None of the three things listed above are driving man to Mars.! Musk wants to seel shit to the taxpayer. Our species will go back to the moon within the next decade. It might be for second reason above, but that sometime comes laterr. It will be swinging dick stuff and they will be communicating home in Mandarin is my guess.
Quote Of The Week
Teddy Rosevelt - Walk softly and carry a big stick
Donnie Trump - Shout from the rooftops about the size of your tiny wrinkled penis
Our Optimum Week
You will see my points total go straight backwards as the 21st, 22nd and 23rd are Bonus Redemption Days at Zehr's. I have been working all year to built my points total and now the payoff. Free vegetable garden build in the front yard. Upgraded perennials everywhere. Hanging baskets. Annuals. All my fruits and veggies for planting. A couple of new Boston Ferns for the living room. this little piece of heaven in Guelph is going to be spectacular. Stop by and have a glass of wine. I am stocked up!

... and finally
Bombs Away
There are about five spots on my little piece of heaven that attract bird nests year after year. Some years, the whole "Circle Of Life" Lion King thanks happens. You know, building nests, pitching woo, pitching sperm, laying eggs and hatching. It goes good. Some years, tragedy strikes. A raid by some sort of rodentia, abandoned eggs or chicks out for a dirt nap on my lawn. We've had chickadees and sparrows and doves and robins but never blackbirds. They visit my place. Specifically, the water feature by my pond. These grackles arrive like Roman Senators visiting the hot springs in Bath. The locals are all driven away while they flutter and prance and preen with their iridescent gorgets and leave gigantic blobs of white shit all over my waterfall. Eventually, they fuck off and calm returns to to our little oasis.
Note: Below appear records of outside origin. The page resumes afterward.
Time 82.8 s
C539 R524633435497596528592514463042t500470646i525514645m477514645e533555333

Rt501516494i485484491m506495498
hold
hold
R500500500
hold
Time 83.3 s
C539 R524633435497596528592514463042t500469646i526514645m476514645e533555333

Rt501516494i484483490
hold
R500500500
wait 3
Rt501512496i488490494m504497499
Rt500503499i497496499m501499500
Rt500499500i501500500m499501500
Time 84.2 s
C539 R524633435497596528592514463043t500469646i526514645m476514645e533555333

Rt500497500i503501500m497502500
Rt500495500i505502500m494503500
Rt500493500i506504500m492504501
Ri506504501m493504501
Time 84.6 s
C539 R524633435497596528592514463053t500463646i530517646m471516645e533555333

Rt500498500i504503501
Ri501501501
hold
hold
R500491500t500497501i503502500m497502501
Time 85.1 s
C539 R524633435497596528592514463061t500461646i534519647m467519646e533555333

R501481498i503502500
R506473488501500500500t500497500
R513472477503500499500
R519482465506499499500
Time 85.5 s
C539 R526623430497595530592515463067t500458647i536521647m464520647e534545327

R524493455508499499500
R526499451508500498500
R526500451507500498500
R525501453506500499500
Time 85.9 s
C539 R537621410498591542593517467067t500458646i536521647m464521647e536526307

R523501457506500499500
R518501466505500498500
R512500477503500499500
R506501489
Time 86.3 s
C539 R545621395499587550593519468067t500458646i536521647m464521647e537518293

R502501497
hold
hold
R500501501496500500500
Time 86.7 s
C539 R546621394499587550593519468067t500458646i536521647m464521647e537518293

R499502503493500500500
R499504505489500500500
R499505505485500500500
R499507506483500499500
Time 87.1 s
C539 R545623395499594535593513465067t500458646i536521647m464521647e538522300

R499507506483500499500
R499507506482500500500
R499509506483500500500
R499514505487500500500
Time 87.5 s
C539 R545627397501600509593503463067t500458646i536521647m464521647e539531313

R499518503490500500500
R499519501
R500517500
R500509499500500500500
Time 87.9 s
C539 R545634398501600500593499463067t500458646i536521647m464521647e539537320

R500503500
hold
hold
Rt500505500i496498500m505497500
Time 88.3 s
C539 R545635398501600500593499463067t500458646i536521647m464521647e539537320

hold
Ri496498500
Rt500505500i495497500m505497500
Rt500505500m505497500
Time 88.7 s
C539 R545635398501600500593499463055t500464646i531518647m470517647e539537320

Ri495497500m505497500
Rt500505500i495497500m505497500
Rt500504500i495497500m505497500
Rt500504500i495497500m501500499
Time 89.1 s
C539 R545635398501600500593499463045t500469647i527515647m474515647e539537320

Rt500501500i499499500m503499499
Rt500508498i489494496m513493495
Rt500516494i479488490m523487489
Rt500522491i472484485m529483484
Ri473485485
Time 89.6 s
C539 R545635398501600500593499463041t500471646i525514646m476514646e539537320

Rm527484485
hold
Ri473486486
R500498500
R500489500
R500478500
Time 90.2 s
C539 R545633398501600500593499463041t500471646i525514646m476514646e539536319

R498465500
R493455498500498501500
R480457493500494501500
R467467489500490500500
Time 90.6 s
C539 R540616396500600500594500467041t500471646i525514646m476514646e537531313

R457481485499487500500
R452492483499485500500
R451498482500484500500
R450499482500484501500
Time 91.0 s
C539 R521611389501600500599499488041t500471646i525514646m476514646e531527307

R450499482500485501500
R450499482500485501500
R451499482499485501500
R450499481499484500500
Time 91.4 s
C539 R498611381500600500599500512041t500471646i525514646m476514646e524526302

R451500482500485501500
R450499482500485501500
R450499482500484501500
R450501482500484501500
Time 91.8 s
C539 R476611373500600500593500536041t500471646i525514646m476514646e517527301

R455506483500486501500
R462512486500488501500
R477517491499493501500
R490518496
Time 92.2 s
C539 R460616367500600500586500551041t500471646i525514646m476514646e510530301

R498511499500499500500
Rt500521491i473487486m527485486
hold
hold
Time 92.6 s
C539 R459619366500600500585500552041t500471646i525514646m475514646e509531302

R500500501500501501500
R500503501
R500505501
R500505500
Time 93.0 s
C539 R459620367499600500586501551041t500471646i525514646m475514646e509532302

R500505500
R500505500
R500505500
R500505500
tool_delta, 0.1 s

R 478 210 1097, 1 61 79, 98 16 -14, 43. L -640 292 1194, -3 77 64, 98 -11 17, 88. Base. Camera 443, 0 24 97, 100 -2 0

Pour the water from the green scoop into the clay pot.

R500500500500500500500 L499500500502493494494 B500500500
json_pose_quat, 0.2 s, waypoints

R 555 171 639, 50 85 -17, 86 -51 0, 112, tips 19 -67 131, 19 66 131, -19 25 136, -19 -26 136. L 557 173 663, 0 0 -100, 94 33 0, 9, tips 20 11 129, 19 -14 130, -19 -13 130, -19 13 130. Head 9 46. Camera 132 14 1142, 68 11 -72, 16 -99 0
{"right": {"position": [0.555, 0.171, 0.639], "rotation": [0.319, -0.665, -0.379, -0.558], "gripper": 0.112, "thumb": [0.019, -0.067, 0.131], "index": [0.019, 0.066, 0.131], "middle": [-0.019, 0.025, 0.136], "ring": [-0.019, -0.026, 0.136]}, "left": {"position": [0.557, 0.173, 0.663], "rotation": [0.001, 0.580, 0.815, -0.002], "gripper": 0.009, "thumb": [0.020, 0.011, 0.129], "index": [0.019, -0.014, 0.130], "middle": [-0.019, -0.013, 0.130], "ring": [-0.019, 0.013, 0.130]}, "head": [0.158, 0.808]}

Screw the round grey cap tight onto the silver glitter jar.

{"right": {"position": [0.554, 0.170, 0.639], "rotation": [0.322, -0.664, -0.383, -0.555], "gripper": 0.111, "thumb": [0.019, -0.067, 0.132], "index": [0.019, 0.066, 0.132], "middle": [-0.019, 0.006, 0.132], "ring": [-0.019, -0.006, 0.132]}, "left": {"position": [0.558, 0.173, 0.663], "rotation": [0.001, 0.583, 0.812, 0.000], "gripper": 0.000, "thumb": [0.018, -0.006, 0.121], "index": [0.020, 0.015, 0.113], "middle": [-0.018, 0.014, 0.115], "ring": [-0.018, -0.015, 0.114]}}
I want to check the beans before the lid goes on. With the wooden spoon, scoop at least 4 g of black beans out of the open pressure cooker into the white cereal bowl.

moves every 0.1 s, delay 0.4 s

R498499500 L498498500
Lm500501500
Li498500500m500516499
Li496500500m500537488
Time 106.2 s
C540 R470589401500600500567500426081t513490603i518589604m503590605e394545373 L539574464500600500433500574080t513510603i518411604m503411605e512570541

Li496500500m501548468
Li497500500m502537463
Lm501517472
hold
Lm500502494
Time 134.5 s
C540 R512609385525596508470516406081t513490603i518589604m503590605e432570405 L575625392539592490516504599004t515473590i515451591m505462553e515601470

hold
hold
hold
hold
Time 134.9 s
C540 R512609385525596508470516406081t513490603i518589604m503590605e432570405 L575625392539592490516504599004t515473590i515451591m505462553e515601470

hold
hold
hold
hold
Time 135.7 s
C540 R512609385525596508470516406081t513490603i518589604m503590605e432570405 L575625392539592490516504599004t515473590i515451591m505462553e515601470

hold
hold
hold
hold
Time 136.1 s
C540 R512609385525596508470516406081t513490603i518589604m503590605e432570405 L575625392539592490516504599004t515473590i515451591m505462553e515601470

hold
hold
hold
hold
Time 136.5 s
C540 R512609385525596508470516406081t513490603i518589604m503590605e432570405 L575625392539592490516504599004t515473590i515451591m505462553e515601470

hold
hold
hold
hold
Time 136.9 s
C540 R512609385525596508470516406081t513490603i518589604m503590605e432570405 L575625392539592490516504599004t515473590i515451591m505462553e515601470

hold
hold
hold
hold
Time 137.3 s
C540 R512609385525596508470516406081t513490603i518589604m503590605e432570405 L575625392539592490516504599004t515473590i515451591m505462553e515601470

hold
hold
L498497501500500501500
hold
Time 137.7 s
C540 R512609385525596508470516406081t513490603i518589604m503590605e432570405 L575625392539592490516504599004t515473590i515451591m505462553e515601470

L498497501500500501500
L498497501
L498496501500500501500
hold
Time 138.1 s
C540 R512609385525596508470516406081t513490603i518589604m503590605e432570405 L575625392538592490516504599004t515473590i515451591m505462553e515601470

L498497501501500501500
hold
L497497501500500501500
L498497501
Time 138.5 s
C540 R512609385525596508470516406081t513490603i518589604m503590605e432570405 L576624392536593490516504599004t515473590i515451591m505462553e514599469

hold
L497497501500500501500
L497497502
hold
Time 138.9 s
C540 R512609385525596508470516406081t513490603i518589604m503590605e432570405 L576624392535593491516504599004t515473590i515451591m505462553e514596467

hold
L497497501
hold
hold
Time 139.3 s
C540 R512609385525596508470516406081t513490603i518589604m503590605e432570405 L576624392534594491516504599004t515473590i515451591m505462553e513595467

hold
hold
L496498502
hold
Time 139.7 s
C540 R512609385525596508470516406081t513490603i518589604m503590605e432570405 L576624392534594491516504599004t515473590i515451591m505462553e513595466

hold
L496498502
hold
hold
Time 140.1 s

This year, they have taken up residence in the neighbours cedar hedge for the aforementioned pitching of woo. There's a nest in there. The flightpath when arriving or exiting that nest would seem to go right over my new black car which I have been trying to keep the favourite colour of people from Hamilton. Shiny! I mean big giant white globs of what look like packing foam with green and black chunks in it. I counted 63 of the them on the hood of my car while scrubbing them off with SWMBO's toothbrush. Once again, down the Google rabbit hole we go;
- Baseball bat vs. nest successfully halts that whole generational process
- Blackbirds however are smart and stubborn. That only slows them down
- All birds tend to "lighten their load" during takeoff
- Many birds (but not all) would prefer not to soil their own nest, so they take care
of business just before returning home. I used to employ the same strategy on
the rare occasion when ordered to attend the powdered and perfumed class on
the 5th floor. I would never get back on the elevator without slipping into those
richly appointed executive washrooms and laying down a couple of feet of my
own version of the Keystone Pipeline. Take that Reitsma.
- It's not the black metallic paint that attracts them per se. It's the infrared properties of black paint. They like to popp on warm things. Don't we all?
- What they do not like is bright flashy metallic things. Mr Google recommends
purpose built reflective tape and old CD's on strings. SWMBO has not listened to
those CD's in years anyway! I will let you know how I make out.